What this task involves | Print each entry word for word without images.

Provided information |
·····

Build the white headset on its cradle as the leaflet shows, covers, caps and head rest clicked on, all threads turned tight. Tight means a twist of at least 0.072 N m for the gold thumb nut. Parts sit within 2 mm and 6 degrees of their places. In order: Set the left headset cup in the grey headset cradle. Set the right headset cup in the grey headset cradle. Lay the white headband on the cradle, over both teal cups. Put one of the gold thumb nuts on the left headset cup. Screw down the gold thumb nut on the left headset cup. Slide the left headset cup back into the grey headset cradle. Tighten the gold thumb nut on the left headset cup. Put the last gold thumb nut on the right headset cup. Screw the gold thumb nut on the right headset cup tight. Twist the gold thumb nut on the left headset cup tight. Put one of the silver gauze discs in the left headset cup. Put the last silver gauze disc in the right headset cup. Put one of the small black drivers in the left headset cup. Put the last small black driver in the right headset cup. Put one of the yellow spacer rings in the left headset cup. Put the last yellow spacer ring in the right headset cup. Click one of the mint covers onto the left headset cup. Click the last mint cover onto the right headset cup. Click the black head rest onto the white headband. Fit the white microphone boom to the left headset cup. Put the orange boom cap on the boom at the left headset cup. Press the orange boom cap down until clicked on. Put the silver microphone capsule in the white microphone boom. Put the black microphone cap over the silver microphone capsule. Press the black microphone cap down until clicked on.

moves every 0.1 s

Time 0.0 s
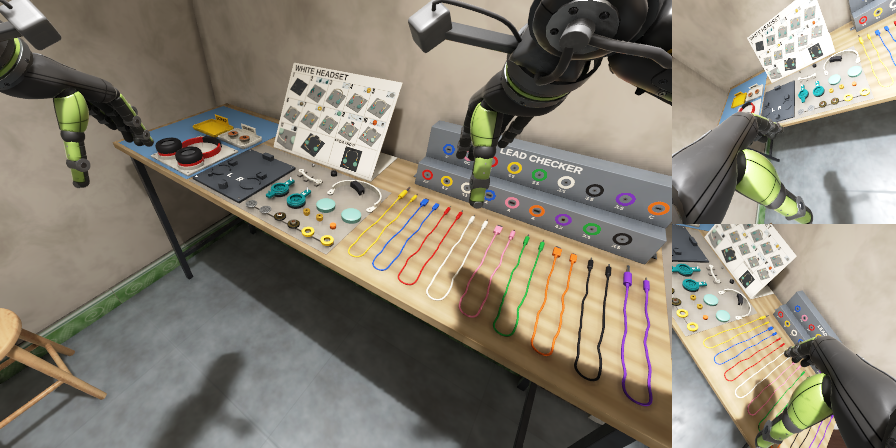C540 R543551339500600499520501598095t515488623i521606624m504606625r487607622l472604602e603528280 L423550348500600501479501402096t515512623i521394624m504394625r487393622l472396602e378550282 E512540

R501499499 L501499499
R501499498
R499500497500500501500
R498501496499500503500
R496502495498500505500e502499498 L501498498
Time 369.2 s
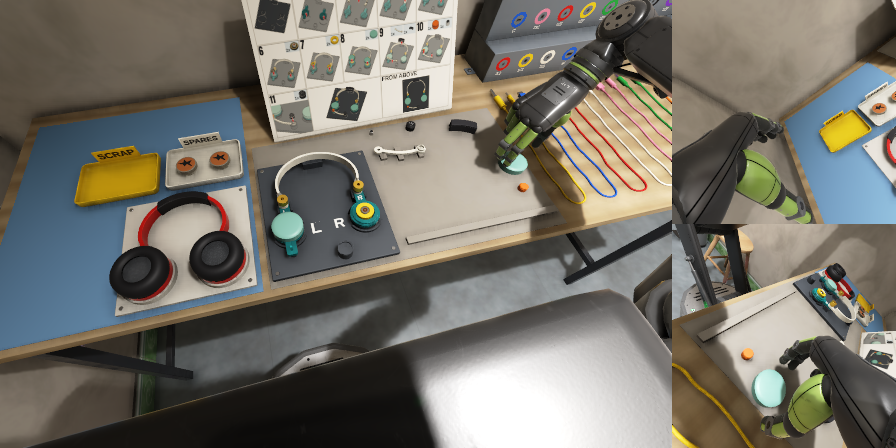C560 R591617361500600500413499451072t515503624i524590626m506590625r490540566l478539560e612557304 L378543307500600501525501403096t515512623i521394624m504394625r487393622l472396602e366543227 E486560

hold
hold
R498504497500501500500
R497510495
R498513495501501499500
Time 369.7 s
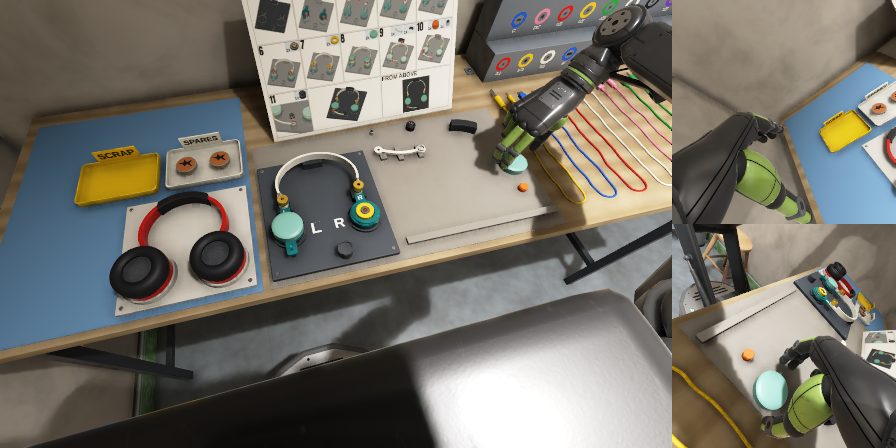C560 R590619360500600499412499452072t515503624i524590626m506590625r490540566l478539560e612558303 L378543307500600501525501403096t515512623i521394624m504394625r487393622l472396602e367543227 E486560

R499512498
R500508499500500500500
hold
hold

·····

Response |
Build the white headset on its cradle as the leaflet shows, covers, caps and head rest clicked on, all threads turned tight. Tight means a twist of at least 0.072 N m for the gold thumb nut. Parts sit within 2 mm and 6 degrees of their places. In order: Set the left headset cup in the grey headset cradle. Set the right headset cup in the grey headset cradle. Lay the white headband on the cradle, over both teal cups. Put one of the gold thumb nuts on the left headset cup. Screw down the gold thumb nut on the left headset cup. Slide the left headset cup back into the grey headset cradle. Tighten the gold thumb nut on the left headset cup. Put the last gold thumb nut on the right headset cup. Screw the gold thumb nut on the right headset cup tight. Twist the gold thumb nut on the left headset cup tight. Put one of the silver gauze discs in the left headset cup. Put the last silver gauze disc in the right headset cup. Put one of the small black drivers in the left headset cup. Put the last small black driver in the right headset cup. Put one of the yellow spacer rings in the left headset cup. Put the last yellow spacer ring in the right headset cup. Click one of the mint covers onto the left headset cup. Click the last mint cover onto the right headset cup. Click the black head rest onto the white headband. Fit the white microphone boom to the left headset cup. Put the orange boom cap on the boom at the left headset cup. Press the orange boom cap down until clicked on. Put the silver microphone capsule in the white microphone boom. Put the black microphone cap over the silver microphone capsule. Press the black microphone cap down until clicked on.

moves every 0.1 s

Time 0.0 s
C540 R543551339500600499520501598095t515488623i521606624m504606625r487607622l472604602e603528280 L423550348500600501479501402096t515512623i521394624m504394625r487393622l472396602e378550282 E512540

R501499499 L501499499
R501499498
R499500497500500501500
R498501496499500503500
R496502495498500505500e502499498 L501498498
Time 369.2 s
C560 R591617361500600500413499451072t515503624i524590626m506590625r490540566l478539560e612557304 L378543307500600501525501403096t515512623i521394624m504394625r487393622l472396602e366543227 E486560

hold
hold
R498504497500501500500
R497510495
R498513495501501499500
Time 369.7 s
C560 R590619360500600499412499452072t515503624i524590626m506590625r490540566l478539560e612558303 L378543307500600501525501403096t515512623i521394624m504394625r487393622l472396602e367543227 E486560

R499512498
R500508499500500500500
hold
hold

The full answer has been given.